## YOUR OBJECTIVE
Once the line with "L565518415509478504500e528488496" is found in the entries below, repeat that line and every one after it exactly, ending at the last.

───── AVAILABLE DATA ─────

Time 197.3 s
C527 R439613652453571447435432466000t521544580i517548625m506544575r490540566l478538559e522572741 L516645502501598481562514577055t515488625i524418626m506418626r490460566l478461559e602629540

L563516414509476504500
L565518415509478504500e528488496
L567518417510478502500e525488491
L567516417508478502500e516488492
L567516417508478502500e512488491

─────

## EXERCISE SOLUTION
L565518415509478504500e528488496
L567518417510478502500e525488491
L567516417508478502500e516488492
L567516417508478502500e512488491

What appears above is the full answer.